第51章 东宁陈先生(第3页)
“不。”
朱慈兴抬手,斩钉截铁地打断了他。
他的目光越过王秀奇,投向下方的港口。
那里,刚从南洋血战中幸存下来的战船密密麻麻地停泊着,桅杆林立。
许多船帆上还留着狰狞的炮洞,被水手们用粗糙的帆布勉强打着补丁,在晨风中无力地飘动,如同累累伤痕。

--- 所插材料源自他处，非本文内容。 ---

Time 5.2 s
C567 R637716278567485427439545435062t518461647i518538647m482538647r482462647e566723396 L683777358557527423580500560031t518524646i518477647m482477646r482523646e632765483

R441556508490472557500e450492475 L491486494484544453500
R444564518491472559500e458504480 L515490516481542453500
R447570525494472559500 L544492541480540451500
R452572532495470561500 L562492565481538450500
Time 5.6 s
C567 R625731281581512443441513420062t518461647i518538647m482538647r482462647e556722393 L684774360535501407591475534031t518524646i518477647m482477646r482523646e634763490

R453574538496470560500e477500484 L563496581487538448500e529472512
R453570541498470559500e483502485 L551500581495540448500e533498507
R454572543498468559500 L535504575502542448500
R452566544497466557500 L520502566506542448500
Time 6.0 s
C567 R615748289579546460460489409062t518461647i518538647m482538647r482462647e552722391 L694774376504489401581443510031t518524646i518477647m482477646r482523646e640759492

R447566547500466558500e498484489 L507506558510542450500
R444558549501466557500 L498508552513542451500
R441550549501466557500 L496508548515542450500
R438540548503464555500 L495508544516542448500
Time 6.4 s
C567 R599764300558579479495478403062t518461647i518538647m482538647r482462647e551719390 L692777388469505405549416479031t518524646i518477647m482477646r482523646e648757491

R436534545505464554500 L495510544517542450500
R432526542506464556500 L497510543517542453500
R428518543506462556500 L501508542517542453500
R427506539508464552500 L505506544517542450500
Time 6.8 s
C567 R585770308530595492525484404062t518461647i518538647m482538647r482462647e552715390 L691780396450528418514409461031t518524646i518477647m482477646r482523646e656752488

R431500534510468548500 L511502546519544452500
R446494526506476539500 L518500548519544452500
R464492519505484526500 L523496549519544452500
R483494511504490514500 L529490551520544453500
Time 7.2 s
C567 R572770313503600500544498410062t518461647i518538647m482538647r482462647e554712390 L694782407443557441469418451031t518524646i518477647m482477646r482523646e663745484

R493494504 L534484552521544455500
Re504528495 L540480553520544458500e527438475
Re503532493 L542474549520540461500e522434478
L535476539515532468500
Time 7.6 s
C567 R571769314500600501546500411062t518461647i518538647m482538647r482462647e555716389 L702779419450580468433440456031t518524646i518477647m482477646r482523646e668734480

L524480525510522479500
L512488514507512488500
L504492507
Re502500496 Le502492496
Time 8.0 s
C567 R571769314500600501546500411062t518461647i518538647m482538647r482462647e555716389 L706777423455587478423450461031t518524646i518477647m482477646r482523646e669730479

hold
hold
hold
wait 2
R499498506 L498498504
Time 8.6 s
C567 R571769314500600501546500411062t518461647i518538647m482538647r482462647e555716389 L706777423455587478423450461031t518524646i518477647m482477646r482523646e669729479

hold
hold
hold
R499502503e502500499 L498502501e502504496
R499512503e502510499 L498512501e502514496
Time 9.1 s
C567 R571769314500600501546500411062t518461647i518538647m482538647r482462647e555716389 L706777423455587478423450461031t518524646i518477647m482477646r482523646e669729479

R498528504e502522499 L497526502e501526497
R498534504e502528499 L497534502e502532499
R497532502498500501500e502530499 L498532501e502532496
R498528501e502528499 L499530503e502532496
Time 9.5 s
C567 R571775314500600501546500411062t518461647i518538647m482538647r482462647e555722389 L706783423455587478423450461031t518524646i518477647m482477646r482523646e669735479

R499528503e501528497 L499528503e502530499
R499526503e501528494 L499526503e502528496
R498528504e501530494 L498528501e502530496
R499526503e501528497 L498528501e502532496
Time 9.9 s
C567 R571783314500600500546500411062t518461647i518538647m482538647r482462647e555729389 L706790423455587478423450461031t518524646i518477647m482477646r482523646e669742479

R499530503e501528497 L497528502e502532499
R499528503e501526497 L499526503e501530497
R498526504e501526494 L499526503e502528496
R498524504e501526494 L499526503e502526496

这景象,让他骤然想起五年前,初到台湾那百废待兴的萧瑟时光。
陈永华,那位总是一袭青衫、头戴方巾的儒雅文士,曾带他巡视热兰遮城的断壁残垣。
彼时,陈永华指着那些焦黑的砖石,声音平静却字字千钧:“守国之道,陛下,不在高墙坚炮之固,而在民心向背之基。
墙垣可摧,人心若聚,则根基永固;人心若散,纵有金城汤池,亦不过沙上之塔。”
一股沉甸甸的力量,压过最初的惊怒与寒意,开始在朱慈兴胸中凝聚。
他深吸一口气,那咸腥的海风灌入肺腑,带着生死的抉择。
“传令各营主将,即刻至此听命!”
朱慈兴的声音陡然拔高,带着不容置疑的威严,回荡在棱堡上空,“除留守巴达维亚之兵外,全军弃置辎重,轻装登船!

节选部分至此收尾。